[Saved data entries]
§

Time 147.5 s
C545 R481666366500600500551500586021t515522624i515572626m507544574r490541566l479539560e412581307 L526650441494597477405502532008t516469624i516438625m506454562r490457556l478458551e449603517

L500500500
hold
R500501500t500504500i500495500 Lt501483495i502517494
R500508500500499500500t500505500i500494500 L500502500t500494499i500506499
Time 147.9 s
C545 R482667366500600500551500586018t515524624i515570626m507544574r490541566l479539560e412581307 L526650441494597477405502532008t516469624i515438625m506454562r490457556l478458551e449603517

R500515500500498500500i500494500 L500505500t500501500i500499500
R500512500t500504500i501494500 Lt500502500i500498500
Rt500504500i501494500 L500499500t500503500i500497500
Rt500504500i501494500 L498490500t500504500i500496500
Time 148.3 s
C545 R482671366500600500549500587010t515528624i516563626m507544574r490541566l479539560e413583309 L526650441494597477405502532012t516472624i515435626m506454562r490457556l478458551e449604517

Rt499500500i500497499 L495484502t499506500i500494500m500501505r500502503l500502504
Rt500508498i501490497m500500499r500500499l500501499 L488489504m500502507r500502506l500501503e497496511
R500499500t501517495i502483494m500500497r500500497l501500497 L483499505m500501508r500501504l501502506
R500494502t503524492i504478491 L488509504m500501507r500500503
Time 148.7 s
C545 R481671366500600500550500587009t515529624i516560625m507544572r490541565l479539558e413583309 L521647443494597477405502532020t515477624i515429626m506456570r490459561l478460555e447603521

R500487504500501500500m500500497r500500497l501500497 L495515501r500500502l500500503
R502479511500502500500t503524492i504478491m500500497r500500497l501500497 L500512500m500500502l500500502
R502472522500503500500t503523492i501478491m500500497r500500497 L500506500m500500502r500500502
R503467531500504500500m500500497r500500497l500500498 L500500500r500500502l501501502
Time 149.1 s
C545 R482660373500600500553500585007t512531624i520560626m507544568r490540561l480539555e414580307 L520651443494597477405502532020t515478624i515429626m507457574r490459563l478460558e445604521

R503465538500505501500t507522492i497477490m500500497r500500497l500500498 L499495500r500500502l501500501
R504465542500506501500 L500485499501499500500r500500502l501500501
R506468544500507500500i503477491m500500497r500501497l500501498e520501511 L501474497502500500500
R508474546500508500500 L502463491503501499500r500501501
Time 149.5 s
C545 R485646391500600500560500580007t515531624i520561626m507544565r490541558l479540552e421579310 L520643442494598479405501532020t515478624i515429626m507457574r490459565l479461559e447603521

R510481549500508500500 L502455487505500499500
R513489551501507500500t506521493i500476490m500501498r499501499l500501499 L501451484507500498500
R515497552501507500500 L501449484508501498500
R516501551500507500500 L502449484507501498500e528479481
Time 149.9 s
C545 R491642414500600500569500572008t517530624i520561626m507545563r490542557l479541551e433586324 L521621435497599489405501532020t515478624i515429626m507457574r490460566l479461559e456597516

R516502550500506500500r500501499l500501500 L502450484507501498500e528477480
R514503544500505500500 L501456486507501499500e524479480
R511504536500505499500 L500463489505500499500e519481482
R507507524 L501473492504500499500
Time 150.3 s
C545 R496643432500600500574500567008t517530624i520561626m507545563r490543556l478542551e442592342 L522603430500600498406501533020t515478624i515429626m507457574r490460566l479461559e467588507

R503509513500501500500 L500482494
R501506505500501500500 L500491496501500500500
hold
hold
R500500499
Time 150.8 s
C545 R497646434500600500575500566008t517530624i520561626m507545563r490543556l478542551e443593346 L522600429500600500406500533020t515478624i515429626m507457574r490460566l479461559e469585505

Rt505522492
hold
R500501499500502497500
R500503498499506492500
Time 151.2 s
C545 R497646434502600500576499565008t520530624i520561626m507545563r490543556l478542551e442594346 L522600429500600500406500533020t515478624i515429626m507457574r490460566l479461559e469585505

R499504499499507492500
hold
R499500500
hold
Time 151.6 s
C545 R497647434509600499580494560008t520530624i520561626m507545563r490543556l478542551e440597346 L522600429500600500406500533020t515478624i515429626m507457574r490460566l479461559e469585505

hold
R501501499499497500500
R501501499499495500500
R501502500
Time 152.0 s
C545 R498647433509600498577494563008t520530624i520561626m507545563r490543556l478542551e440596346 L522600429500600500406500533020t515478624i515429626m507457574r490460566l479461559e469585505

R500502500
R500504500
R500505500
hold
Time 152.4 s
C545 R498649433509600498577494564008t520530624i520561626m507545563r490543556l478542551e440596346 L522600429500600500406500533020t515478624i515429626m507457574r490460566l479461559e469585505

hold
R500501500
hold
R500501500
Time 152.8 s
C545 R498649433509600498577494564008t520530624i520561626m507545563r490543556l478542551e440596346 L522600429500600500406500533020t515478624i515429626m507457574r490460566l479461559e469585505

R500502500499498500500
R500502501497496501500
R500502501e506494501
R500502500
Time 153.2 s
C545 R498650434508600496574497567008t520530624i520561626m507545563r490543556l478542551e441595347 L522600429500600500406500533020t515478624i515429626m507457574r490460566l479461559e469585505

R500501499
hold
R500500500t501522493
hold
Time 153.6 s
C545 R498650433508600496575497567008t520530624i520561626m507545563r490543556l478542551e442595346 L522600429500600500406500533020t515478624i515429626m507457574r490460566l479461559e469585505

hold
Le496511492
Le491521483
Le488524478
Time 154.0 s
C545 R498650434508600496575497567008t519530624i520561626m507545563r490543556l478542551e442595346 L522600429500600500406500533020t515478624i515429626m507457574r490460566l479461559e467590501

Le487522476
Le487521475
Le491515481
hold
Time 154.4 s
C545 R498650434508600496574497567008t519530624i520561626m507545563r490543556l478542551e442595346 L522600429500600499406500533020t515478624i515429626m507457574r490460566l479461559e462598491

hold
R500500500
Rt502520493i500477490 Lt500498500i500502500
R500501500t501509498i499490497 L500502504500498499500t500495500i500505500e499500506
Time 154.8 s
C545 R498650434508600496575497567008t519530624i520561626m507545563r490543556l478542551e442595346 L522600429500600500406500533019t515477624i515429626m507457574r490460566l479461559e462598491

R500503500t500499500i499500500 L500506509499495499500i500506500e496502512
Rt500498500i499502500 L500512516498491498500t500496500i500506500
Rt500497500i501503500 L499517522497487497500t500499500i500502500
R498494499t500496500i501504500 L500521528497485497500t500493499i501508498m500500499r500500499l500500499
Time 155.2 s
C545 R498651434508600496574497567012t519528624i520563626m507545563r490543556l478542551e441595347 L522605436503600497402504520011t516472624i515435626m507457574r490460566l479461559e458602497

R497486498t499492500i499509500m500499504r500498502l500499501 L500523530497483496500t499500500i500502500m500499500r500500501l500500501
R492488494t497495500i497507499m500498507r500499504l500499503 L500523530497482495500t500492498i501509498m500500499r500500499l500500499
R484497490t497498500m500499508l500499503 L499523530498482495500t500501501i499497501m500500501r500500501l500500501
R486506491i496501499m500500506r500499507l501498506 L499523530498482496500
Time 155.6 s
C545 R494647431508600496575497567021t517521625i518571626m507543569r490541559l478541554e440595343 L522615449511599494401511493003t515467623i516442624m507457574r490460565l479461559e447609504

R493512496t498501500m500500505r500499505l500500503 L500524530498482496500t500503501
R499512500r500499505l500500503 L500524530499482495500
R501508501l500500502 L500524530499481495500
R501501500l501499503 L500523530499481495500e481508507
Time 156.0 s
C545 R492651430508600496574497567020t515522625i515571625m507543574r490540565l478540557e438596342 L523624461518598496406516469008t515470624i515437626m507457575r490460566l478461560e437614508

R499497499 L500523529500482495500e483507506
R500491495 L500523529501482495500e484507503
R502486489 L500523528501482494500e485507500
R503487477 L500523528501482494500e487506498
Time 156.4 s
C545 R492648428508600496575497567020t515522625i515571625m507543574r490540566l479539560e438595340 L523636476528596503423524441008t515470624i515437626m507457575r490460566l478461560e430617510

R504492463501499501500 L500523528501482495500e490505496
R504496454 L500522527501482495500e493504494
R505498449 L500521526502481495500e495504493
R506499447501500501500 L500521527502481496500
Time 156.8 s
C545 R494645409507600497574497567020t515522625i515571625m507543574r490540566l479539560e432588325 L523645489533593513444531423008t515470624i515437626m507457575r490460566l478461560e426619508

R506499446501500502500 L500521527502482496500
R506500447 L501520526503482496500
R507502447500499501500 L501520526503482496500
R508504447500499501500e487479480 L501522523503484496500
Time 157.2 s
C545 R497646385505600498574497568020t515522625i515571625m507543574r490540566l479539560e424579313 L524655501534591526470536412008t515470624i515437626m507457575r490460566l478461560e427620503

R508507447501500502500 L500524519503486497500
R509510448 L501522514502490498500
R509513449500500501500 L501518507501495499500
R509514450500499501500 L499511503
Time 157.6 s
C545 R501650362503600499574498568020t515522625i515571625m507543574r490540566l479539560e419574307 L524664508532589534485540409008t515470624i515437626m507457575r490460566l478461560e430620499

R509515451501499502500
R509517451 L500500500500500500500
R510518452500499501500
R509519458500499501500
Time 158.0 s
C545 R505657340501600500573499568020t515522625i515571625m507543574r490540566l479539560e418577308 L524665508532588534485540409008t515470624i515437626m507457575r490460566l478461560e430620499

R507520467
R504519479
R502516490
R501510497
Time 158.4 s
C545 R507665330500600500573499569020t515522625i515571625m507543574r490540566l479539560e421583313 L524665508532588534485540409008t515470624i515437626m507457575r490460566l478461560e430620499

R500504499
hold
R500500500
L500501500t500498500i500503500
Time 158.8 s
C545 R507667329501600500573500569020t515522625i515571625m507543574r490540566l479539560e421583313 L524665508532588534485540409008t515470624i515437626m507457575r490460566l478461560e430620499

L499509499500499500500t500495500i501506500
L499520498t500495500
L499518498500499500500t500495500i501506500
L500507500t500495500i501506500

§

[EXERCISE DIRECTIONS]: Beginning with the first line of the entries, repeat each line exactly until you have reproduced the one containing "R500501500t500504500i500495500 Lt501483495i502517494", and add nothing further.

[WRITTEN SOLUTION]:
Time 147.5 s
C545 R481666366500600500551500586021t515522624i515572626m507544574r490541566l479539560e412581307 L526650441494597477405502532008t516469624i516438625m506454562r490457556l478458551e449603517

L500500500
hold
R500501500t500504500i500495500 Lt501483495i502517494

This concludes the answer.